Il produit des tableaux naïfs au moins de 1925 à 1928. Ce sont des gouaches sur papier ou des huiles sur toiles dans des formats fréquents de 45 x 60 cm. Elles représentent des bretons et bretonnes en costumes et coiffes, des matelots à pompons, avec en toile de fond des navires de guerre, des bars et parfois des « demoiselles du port». Ses tableaux sont vivants, les personnages sont nombreux et cadrés en pieds, ils dansent discutent lisent ou observent, leurs attitudes sont expressives, partout des détails nous attirent. Les titres sont descriptifs et pleins d’humour, on citera : « Ma tante Marie Anne qui garde sa bique et ses moutons au bord de la côte » (1925), « Joueurs de biniou au pardon de notre dame de la joie », (sans date), « La chanson du garçon d’honneur à la noce de tante Banalec »
(1925), « les beaux Americains qui tournent la tête à toutes les demoiselles du port quand ils arrivent » (1928). Cette partie de son œuvre centrée sur la Bretagne est toujours appréciée aujourd’hui. N’ayant pas les autorisations sur ces images nous ne pouvons les partager dans cet article5.
En parallèle il travaille des peintures en plan plus large, comme notre tableau (1925). Les personnages deviennent secondaires, c’est l’environnement qui est mis en avant. Par exemple « Place terre au duc Quimper » de 1925, « Place du marché à Quimper » ou « Jour de marché à Vannes » (sans date).
Plus tard, en Normandie, il produit des peintures murales et des fresques où son style s’adapte aux sujets ou aux désirs de ses commanditaires.
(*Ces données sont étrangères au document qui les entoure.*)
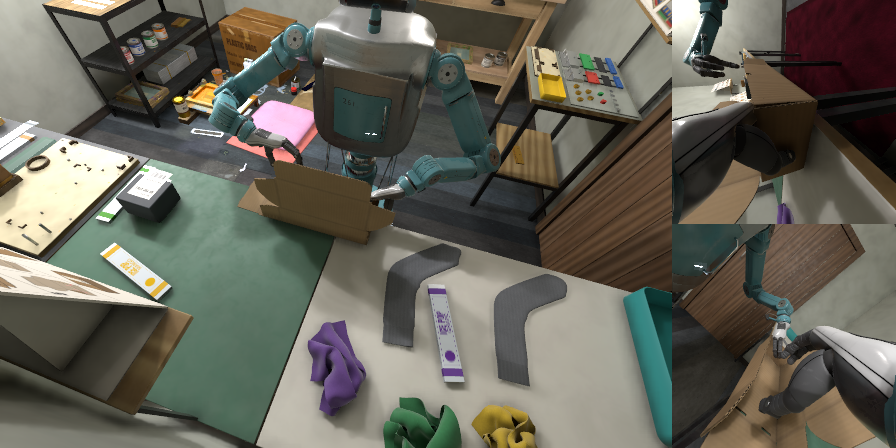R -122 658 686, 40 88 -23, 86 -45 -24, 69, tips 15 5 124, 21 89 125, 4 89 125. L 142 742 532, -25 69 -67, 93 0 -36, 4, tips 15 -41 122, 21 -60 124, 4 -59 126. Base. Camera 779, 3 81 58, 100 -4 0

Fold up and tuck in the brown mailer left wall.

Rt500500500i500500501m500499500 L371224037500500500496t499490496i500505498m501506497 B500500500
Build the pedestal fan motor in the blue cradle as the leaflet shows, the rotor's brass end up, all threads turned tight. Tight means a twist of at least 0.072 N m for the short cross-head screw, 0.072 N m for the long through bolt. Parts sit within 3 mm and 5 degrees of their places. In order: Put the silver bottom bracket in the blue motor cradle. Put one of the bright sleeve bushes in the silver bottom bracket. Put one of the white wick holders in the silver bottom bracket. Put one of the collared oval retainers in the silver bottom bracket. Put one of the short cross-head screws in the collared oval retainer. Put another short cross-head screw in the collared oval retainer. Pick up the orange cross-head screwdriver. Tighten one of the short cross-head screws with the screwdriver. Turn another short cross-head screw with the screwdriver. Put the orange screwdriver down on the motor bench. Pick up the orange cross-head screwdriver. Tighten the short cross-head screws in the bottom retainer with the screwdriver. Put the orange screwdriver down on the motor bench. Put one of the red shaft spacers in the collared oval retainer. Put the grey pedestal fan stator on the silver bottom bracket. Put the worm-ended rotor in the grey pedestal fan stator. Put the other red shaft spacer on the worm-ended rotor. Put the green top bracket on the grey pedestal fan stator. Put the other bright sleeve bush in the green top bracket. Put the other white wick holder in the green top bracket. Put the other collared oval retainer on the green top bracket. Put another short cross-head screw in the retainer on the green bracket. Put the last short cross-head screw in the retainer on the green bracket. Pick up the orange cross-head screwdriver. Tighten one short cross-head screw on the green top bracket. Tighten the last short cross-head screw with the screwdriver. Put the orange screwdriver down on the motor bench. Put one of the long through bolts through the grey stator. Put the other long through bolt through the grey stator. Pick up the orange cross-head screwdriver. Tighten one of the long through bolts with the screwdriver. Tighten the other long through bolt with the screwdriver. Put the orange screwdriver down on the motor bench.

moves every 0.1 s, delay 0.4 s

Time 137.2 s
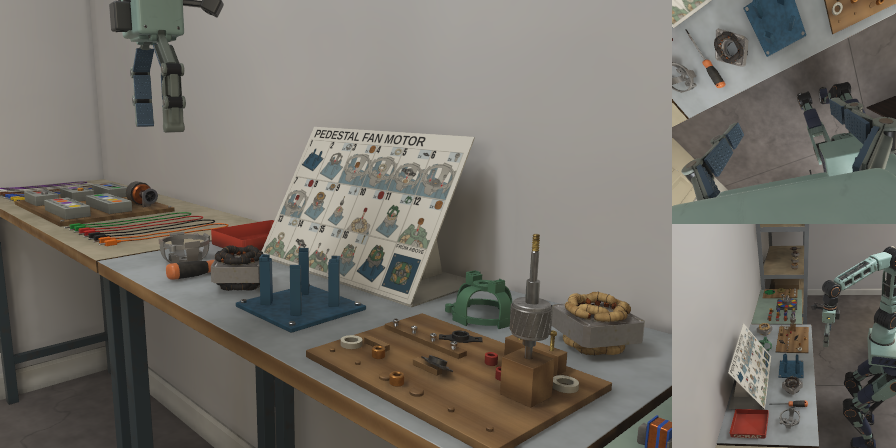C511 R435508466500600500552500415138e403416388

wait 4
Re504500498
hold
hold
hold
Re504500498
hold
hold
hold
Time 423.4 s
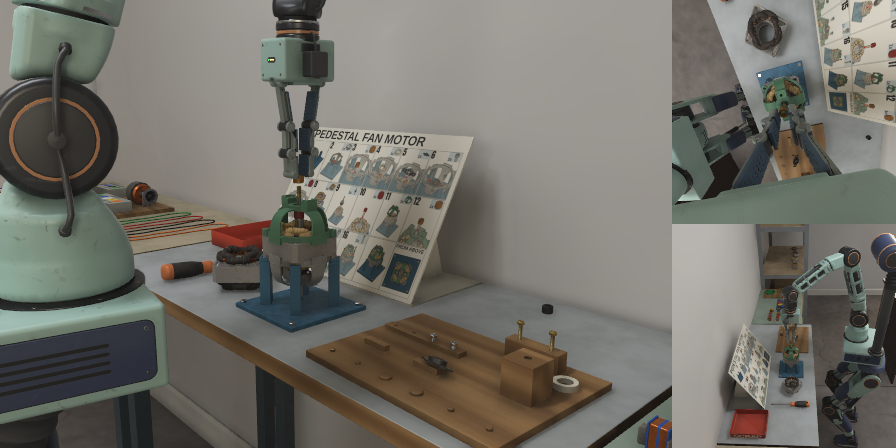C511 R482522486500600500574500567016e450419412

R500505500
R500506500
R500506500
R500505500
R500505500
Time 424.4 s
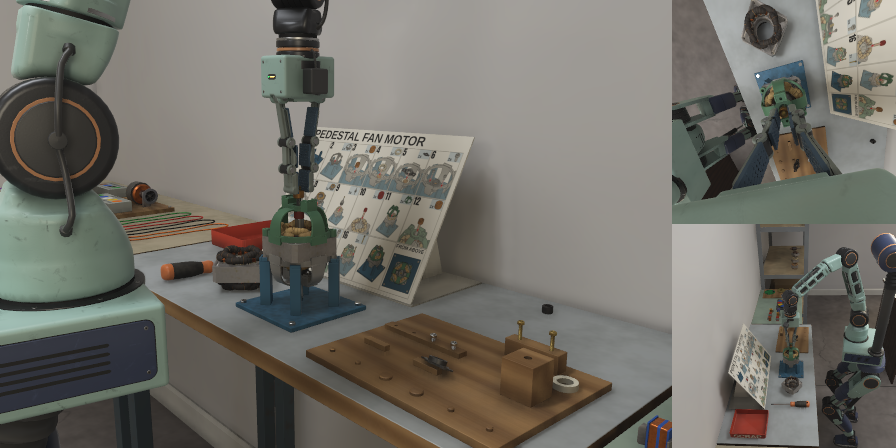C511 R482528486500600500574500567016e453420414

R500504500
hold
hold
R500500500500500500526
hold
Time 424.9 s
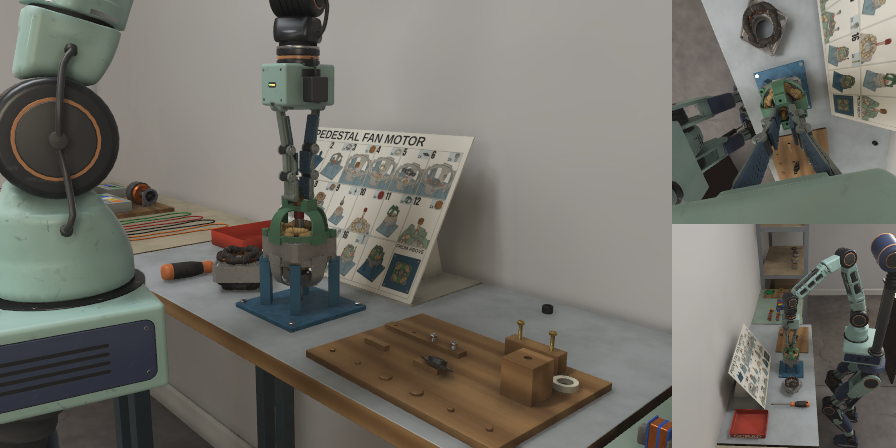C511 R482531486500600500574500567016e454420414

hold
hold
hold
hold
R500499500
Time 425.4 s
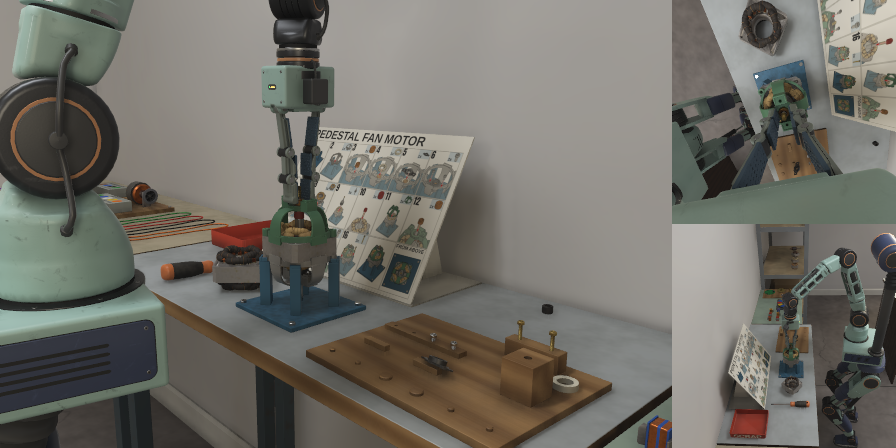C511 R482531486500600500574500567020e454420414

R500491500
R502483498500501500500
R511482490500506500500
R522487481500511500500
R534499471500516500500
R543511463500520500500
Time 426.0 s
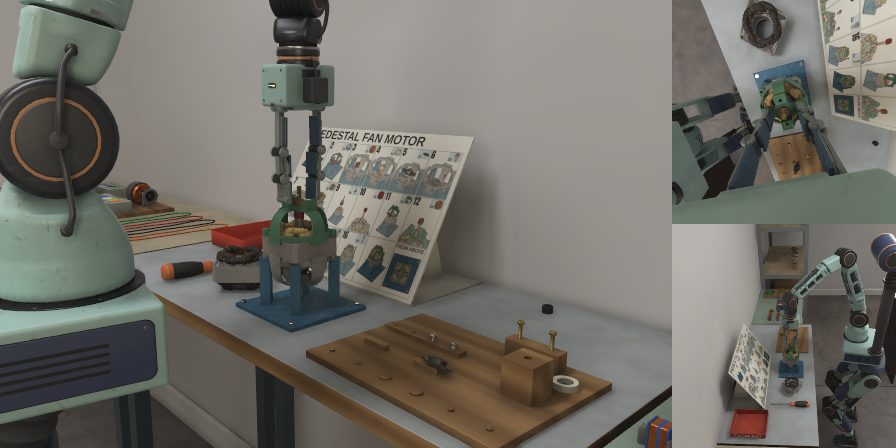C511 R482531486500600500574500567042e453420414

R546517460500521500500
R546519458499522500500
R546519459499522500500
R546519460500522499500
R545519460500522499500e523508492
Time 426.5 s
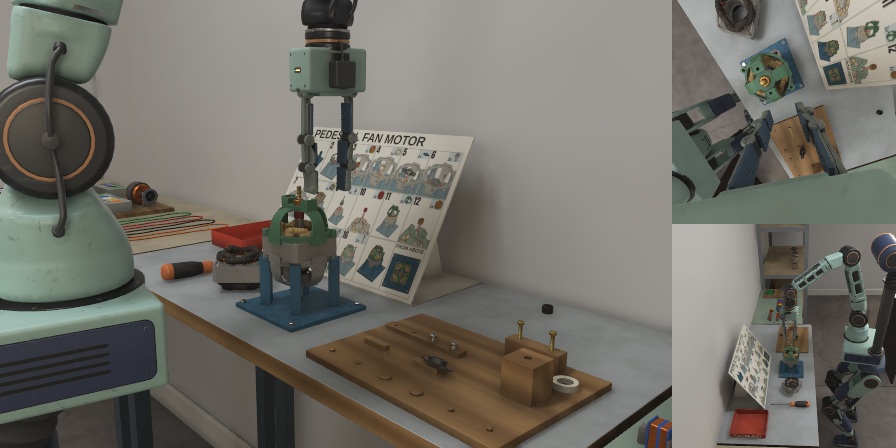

Dans le hall de l’hôtel de ville de Coutances il nous offre une fresque sombre « La ville de Coutances, à ses enfants morts pour la France »6 et quelques mètres plus loin, des scènes de genre pour la salle des mariages (1936)7.
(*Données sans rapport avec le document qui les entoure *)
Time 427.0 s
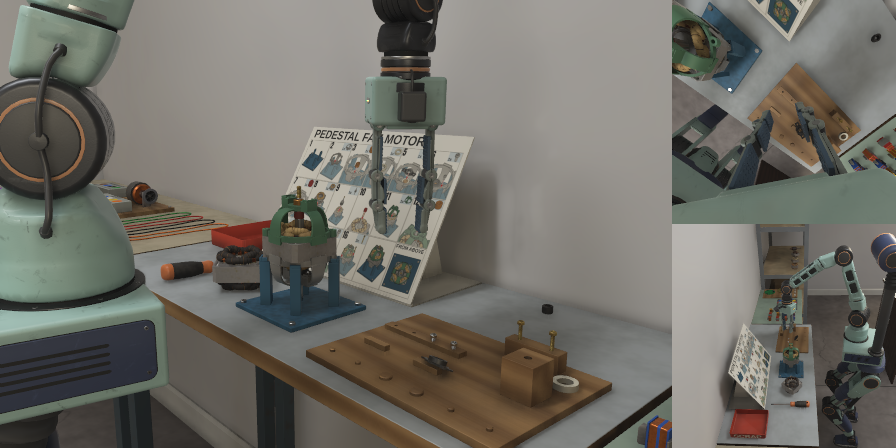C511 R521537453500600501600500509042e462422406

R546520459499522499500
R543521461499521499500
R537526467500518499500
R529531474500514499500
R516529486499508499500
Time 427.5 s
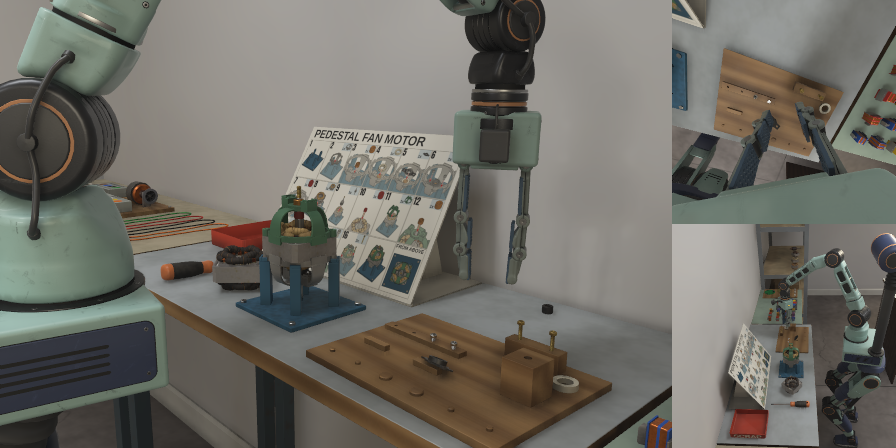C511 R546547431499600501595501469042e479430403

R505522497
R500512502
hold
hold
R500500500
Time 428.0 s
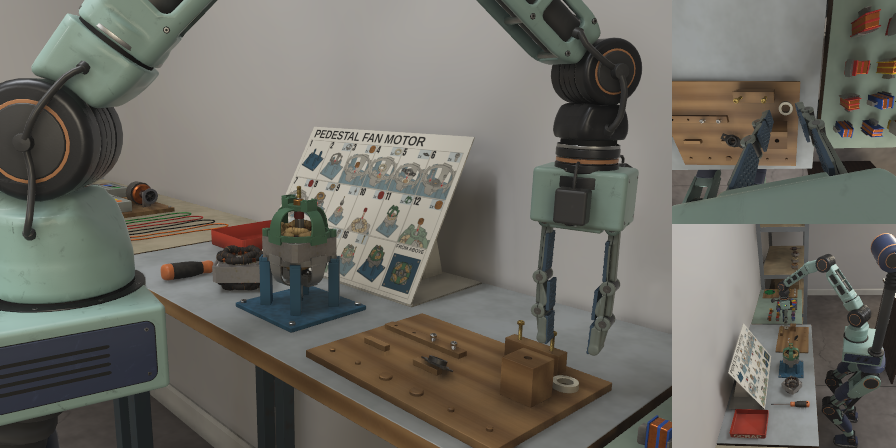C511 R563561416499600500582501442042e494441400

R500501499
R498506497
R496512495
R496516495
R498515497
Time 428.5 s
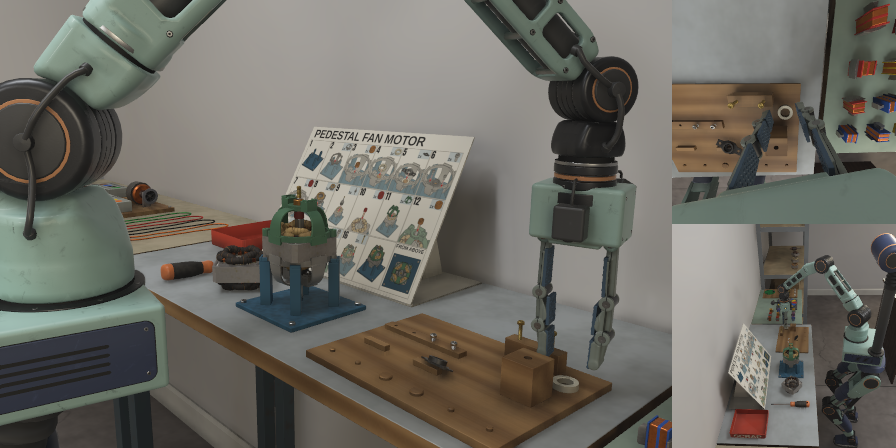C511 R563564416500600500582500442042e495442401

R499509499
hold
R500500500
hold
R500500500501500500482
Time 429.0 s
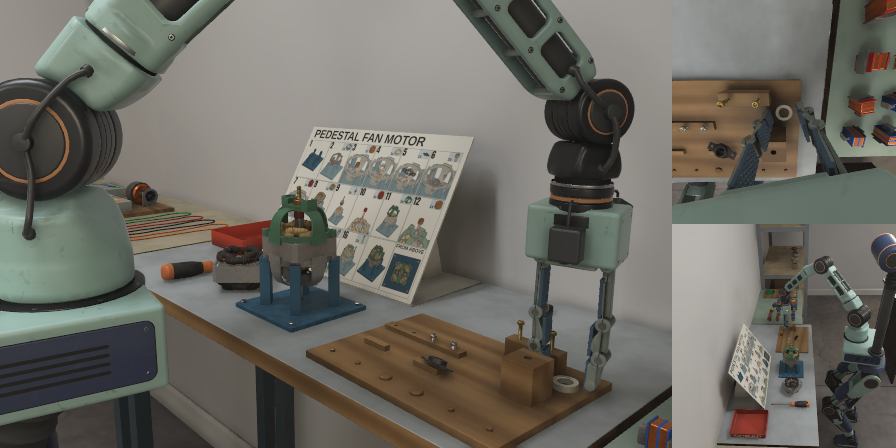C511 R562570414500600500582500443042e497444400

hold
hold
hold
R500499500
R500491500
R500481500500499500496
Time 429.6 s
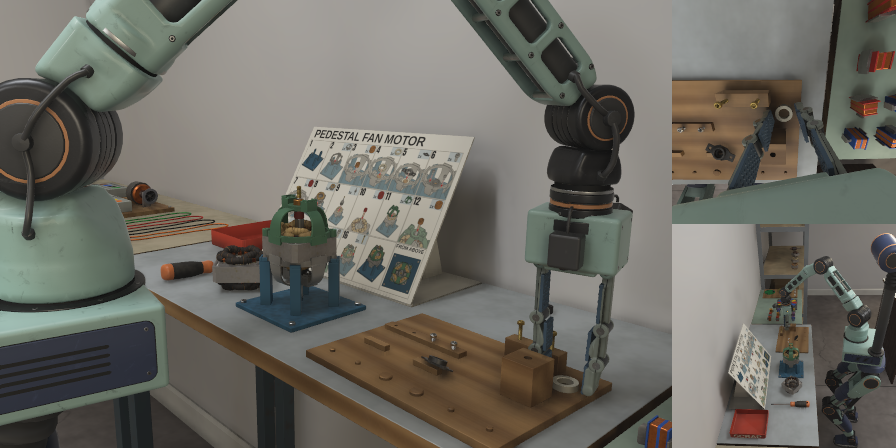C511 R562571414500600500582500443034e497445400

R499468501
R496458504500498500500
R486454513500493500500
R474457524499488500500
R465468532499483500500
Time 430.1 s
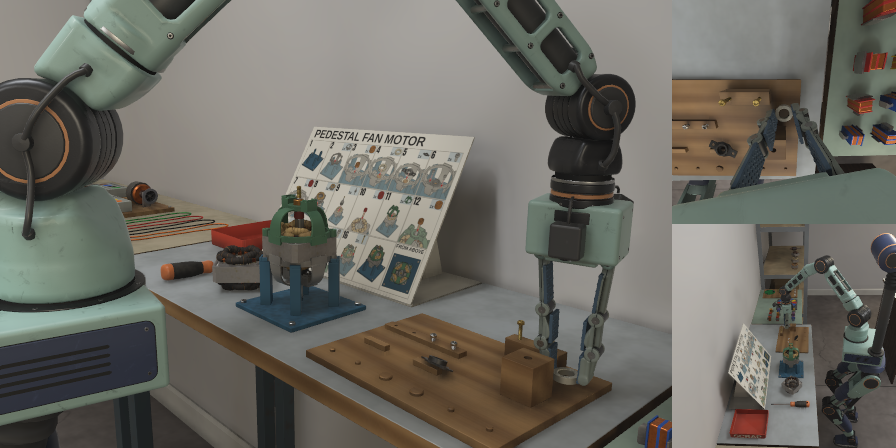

ll réalise les décors muraux de nombreuses églises de la Manche dans les années 1930 qui semblent satisfaire les paroissiens.
Le curé de Gavray s’exprime ainsi dans ses annonces d’été 1935, au prône : « Un de mes paroissiens en admiration devant les peintures du chœur traduisait d’une façon qui m’a été fort agréable les sentiments qui l’animaient : Monsieur le curé, il y a de l’agrément à vous donner de l’argent, vous savez en tirer parti. » 8


Inspiration : de la carte postale au tableau
Charles Rocher de Gérigné utilise un point de vue très proche de la carte postale n° 37 de H. Laurent. (qui éditera plus tard sous le pseudonyme de Laurent Nel10). On y retrouve à gauche les deux parcelles cultivés, la maturité des plants est comparable sur le tableau et la photo, dans les deux cas on a une pierre plate adossée au 2e menhir à gauche, enfin les ailes du moulin, parties éminemment mouvantes, sont absolument identiques sur les deux œuvres : en équipement (détoilées), en orientation (on rappelle que la toiture du moulin tourne autour d’un axe pour s’adapter au vent) et en position dans le cadran. L’existence de cette carte postale n°37 est attestée dès 1911.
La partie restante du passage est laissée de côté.